I've always wanted to go to Cuba and heard that the government has eased travel restrictions. How do I do it legally?
These are not urban legends you hear about Americans taking a direct flight from Canada or Mexico to Havana, only to be slapped with a staggering fine of thousands of dollars upon return. There are federal laws that prohibit travel to Cuba solely for tourism, and the government takes them very seriously.
The reasons why there are anti-travel restrictions on Cuba in the first place are as complex as the entirety of U.S. relations with the country over the past 50 years. Theoretically, Americans are forbidden to go there because the dollars you spend would help the Cuban economy and indirectly strengthen their communist government. However, this type of restriction does not exist between the USA and any other country in the world. If you want to travel to Iran, Burma, North Korea or elsewhere, you can do so as long as you get a visa from the host country.
That doesn't mean you can't travel to Cuba for other reasons. Journalists on assignment, academics conducting research, government employees in public service, members of humanitarian and religious missions, and people who have immediate relatives in the country can apply for and receive travel authorization from the Ministry of Finance. And last year, the federal government began issuing a series of "people-to-people" licenses that were issued in the late 1990s but were revoked under President George W. Bush were hired. The U.S. Department of State outlines all the rules and guidelines for travel to Cuba here. Miami based Cuba Travel Services will point you in the right direction when applying for a license and help you plan your trip. I will explain the two main ways you can get there after the jump.

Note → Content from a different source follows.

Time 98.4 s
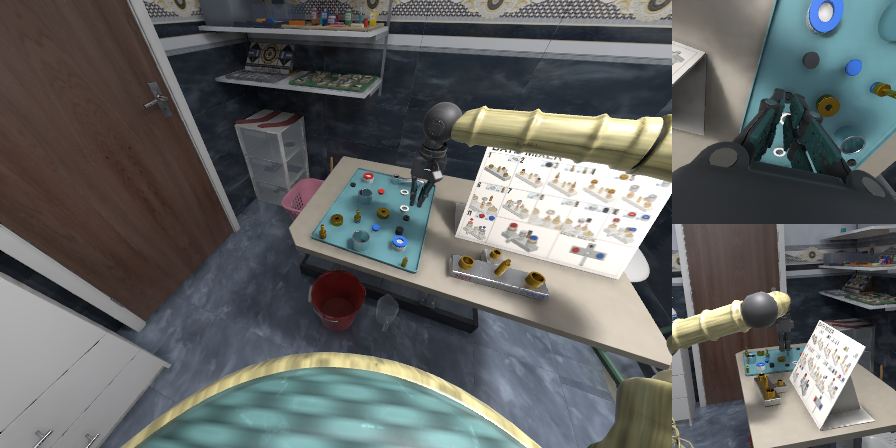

Religious and educational travel
Traveling to Cuba: personal tours
This is probably your easiest connection. A person-to-person tour is a true cultural exchange with Cubans and their remarkable culture and traditions, not a trip on the beach. You have a packed itinerary that is closely monitored. Tour costs are all-inclusive, and the U.S. government keeps a tight flow on these trips. National Geographic Expeditions offers week-long person-to-person trips starting at 5.US$795 at and Insight Cuba offers four-day trips from 1.995 US dollars to.
Travel to Cuba: religious and educational trips
Religious group Friends in Cuba sends work parties to build and repair Quaker meetinghouses, and Global Exchange organizes week-long group-building trips. Expect to work hard in any case. These organizations are only granted licenses by the federal government because the trips they offer are a true exchange of ideas, assistance and labor, not a leisurely vacation.